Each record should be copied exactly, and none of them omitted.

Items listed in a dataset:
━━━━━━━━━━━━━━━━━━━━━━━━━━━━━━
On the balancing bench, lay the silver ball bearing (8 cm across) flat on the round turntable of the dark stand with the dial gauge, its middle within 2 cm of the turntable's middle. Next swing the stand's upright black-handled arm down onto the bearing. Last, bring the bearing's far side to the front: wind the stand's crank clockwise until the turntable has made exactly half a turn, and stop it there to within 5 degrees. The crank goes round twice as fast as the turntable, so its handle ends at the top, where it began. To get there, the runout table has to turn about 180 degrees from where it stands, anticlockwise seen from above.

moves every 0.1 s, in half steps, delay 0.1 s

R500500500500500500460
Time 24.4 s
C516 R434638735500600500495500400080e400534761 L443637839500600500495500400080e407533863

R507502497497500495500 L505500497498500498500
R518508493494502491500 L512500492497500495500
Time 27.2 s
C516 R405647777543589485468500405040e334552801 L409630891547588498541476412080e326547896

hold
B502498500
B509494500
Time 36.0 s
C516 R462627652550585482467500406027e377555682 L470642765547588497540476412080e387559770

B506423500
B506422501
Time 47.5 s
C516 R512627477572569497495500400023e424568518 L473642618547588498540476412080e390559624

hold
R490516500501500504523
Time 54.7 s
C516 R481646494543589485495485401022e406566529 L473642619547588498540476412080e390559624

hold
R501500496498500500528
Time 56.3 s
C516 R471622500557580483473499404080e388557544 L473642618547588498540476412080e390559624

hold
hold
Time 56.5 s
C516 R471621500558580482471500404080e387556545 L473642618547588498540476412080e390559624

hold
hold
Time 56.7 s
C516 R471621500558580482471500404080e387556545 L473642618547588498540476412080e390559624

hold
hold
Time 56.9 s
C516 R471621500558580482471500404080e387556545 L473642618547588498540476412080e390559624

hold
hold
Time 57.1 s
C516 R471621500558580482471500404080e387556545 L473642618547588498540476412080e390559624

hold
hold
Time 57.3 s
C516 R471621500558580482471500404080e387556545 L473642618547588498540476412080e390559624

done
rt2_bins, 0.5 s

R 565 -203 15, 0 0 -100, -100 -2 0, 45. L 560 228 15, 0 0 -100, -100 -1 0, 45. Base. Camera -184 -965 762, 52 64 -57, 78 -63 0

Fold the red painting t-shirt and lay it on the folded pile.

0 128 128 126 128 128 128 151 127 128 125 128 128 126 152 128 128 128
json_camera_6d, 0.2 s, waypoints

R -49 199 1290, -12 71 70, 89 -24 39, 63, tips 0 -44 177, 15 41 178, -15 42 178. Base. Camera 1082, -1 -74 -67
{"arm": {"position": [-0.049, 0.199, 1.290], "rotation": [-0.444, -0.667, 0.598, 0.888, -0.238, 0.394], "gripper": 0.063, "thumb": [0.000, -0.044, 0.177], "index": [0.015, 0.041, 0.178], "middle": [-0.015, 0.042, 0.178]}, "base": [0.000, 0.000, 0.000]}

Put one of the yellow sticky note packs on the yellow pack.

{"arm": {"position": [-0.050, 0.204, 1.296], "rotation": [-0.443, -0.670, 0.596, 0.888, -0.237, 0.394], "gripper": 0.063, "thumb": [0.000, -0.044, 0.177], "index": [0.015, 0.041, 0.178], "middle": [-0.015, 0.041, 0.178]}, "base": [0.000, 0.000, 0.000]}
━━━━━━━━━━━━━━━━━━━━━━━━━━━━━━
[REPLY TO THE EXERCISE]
On the balancing bench, lay the silver ball bearing (8 cm across) flat on the round turntable of the dark stand with the dial gauge, its middle within 2 cm of the turntable's middle. Next swing the stand's upright black-handled arm down onto the bearing. Last, bring the bearing's far side to the front: wind the stand's crank clockwise until the turntable has made exactly half a turn, and stop it there to within 5 degrees. The crank goes round twice as fast as the turntable, so its handle ends at the top, where it began. To get there, the runout table has to turn about 180 degrees from where it stands, anticlockwise seen from above.

moves every 0.1 s, in half steps, delay 0.1 s

R500500500500500500460
Time 24.4 s
C516 R434638735500600500495500400080e400534761 L443637839500600500495500400080e407533863

R507502497497500495500 L505500497498500498500
R518508493494502491500 L512500492497500495500
Time 27.2 s
C516 R405647777543589485468500405040e334552801 L409630891547588498541476412080e326547896

hold
B502498500
B509494500
Time 36.0 s
C516 R462627652550585482467500406027e377555682 L470642765547588497540476412080e387559770

B506423500
B506422501
Time 47.5 s
C516 R512627477572569497495500400023e424568518 L473642618547588498540476412080e390559624

hold
R490516500501500504523
Time 54.7 s
C516 R481646494543589485495485401022e406566529 L473642619547588498540476412080e390559624

hold
R501500496498500500528
Time 56.3 s
C516 R471622500557580483473499404080e388557544 L473642618547588498540476412080e390559624

hold
hold
Time 56.5 s
C516 R471621500558580482471500404080e387556545 L473642618547588498540476412080e390559624

hold
hold
Time 56.7 s
C516 R471621500558580482471500404080e387556545 L473642618547588498540476412080e390559624

hold
hold
Time 56.9 s
C516 R471621500558580482471500404080e387556545 L473642618547588498540476412080e390559624

hold
hold
Time 57.1 s
C516 R471621500558580482471500404080e387556545 L473642618547588498540476412080e390559624

hold
hold
Time 57.3 s
C516 R471621500558580482471500404080e387556545 L473642618547588498540476412080e390559624

done
rt2_bins, 0.5 s

R 565 -203 15, 0 0 -100, -100 -2 0, 45. L 560 228 15, 0 0 -100, -100 -1 0, 45. Base. Camera -184 -965 762, 52 64 -57, 78 -63 0

Fold the red painting t-shirt and lay it on the folded pile.

0 128 128 126 128 128 128 151 127 128 125 128 128 126 152 128 128 128
json_camera_6d, 0.2 s, waypoints

R -49 199 1290, -12 71 70, 89 -24 39, 63, tips 0 -44 177, 15 41 178, -15 42 178. Base. Camera 1082, -1 -74 -67
{"arm": {"position": [-0.049, 0.199, 1.290], "rotation": [-0.444, -0.667, 0.598, 0.888, -0.238, 0.394], "gripper": 0.063, "thumb": [0.000, -0.044, 0.177], "index": [0.015, 0.041, 0.178], "middle": [-0.015, 0.042, 0.178]}, "base": [0.000, 0.000, 0.000]}

Put one of the yellow sticky note packs on the yellow pack.

{"arm": {"position": [-0.050, 0.204, 1.296], "rotation": [-0.443, -0.670, 0.596, 0.888, -0.237, 0.394], "gripper": 0.063, "thumb": [0.000, -0.044, 0.177], "index": [0.015, 0.041, 0.178], "middle": [-0.015, 0.041, 0.178]}, "base": [0.000, 0.000, 0.000]}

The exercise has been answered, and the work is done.